"There is much pleasure to be gained from useless knowledge." --Bertrand Russel (attributed)
Well looking at those really quickly sounds like the big question is What if Nintendo actually kept with sony on partnership. What would have happened?
The short answer would be microsoft probably would have never even made console knowing they would never have even stood a chance. And probably sega would have saw the numbers pulling in from this alliance and not even bother releasing the dream cast making Nintendo/sony the ultimate ruler of the console market with no one to challenge them.
Monopolies are never good for industries, just look at Pro Wrestling in America.
Sega would have been better off if Sony hadnt made the Playstation, it caused them to rush a lot of things and then Bernie Stolar came from being in charge of the American Playstation to being in charge of Sega America and he made it not have 2D games or RPGs, then ultimately killed the Saturn. Sega would have been a strong number 2 to Nintendo after the the N64 would have been a 3D cd based console since the Saturn wasnt originally going to be a 3D machine. In fact the N64 may not have been a 64 bit system, and the Dreamcast may not have been a 128 bit system. Microsoft would have entered the console market because then it would have been only Nintendo and Sega against each other. Sony would have only have made the cd attachment and hardware for Nintendo, it wouldnt have been an equal joint venture. It all rested on Sony not wanting to be a major player in the video game world, they did, so we got the Playtstation and here we are now.
What if Infocom hadn't been bought by Activision and left for dead shortly thereafter? Would the text adventure genre have survived and advanced in the mainstream as opposed to being revived by hobbyists years later?

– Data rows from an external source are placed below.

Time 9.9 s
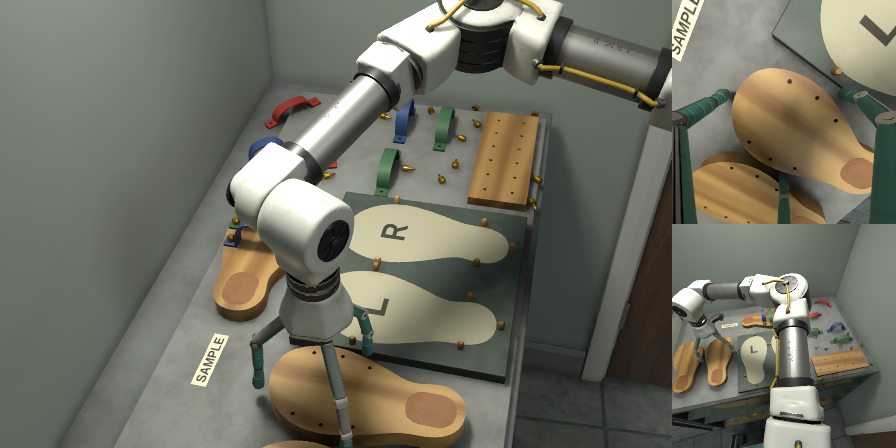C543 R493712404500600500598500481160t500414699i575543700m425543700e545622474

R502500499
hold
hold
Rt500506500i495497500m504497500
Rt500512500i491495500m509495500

What if Looking Glass hadn't gone under? Would they be making new awesome or would people just be lamenting that System Shock 5 just ain't the same?
What if John Romero and Tom Hall hadn't been ousted from Id Software?
What if Chris Crawford had stayed in the gaming industry and tried implementing his interactive storytelling ideas gradually from within instead of seperating from it completely?
And this is a minor one, but what if the source code for Daggerfall hadn't been lost and was instead released as open source when Bethesda put the game out for free a few years ago? Would there be shiny modern ports of it with modern features, perhaps even a modding community like there are for the later Elder Scrolls games?